QUINZAINE DES RÉALISATEURS 2019
Cinéma sans frontières
Ala Eddine Slim présente Tlamess comme une continuité de ses films mais aussi la fin d’un cycle. “J’avais envie de continuer d’explorer l’idée du diptyque, comme je l’ai fait dans mon précédent long, The Last of Us, mais d’aller plus loin dans la séparation des deux volets.” Il a fondé en 2005 Exit Productions, l’une des premières sociétés indépendante tunisienne. “Aujourd’hui, plusieurs cinéastes continuent de faire des films en dehors des structures étatiques et il y a une réelle effervescence chez ces réalisateurs libres ainsi que de vrais désirs de cinéma. Les documentaires restent le fer de lance de cette vivacité, mais il y a de plus en plus de jeunes qui s’attaquent à des longs métrages de fiction, en mobilisant les énergies mais avec très peu d’argent. Après, il faut savoir qu’il n’existe pas de véritable marché en Tunisie. Et il n’y a pas plusieurs alternatives de financements étatiques. Chacun doit imaginer sa stratégie de production.” Tlamess a été financé par le Centre national du cinéma et de l’image tunisien, le CNC, le ministère de la Culture tunisien, le World Cinema Fund (Berlinale), ainsi que des partenaires privés. Ala Eddine Slim a choisi des comédiens venant d’horizons très différents. “J’aime dépasser les limites géographiques et concevoir que l’on fasse partie de la planète cinéma ; plus de frontières, plus de terres, plus de territoires, sauf l’imaginaire. Et du coup, j’ai un acteur égyptien, une actrice tunisienne et Khaled Ben Aissa, un ami de longue date qui est réalisateur et comédien algérien. Je ne crois pas à un 7e art qui soit lié à une région. Le cinéma est plus généreux et infini qu’une catégorisation géographique”.

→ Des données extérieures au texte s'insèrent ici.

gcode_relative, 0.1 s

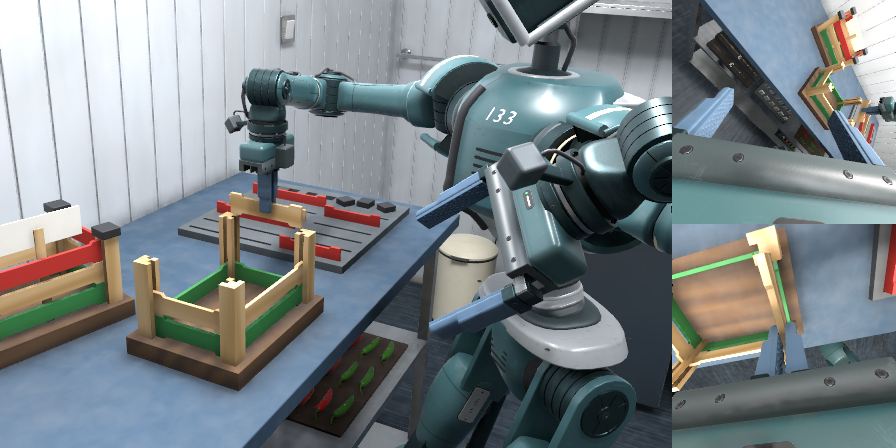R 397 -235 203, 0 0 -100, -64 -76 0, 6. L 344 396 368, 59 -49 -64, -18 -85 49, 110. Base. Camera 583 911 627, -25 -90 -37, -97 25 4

Dans un désert hostile, un groupe de soldats évolue lentement face au danger des collines de l'atlas tunisien. Au retour à la caserne, un sentiment de morosité générale domine face à cette guerre incompréhensible qui ne dit pas son nom. Au cœur de la nuit, une détonation. Au petit matin, un des jeunes soldats obtient une permission suite au décès de sa mère. On le congratule et on l'encourage à revenir vite. Mais la désertion guette, sans préméditation...
Ce film est indescriptible. Divisé en deux parties presque indépendantes l'une de l'autre, mais néanmoins complémentaires, il déploie une inventivité formelle et narrative extrêmement singulière. Un peu à la manière d'un rêve, les évènements s'enchaînent de manière évidente sans pour autant adhérer à la logique cartésienne à laquelle nous sommes habitués. Ala Eddine Slim laisse une grande place à la sensation, au ressenti, à l'instinct. Sa manière même d'écrire et de réaliser répond à une logique toute particulière dont le but est de laisser une grande liberté d'interprétation au spectateur. Sortilège déborde ainsi de symboles, de possibilités, de sens cachés. Mais il est aussi déstabilisant par sa manière transgressive de nous immerger dans un univers si éloigné de notre réalité. Invitation à l'errance, au retour à la nature, c'est aussi une réflexion sur la liberté et une œuvre ambitieuse portée par la poésie des images.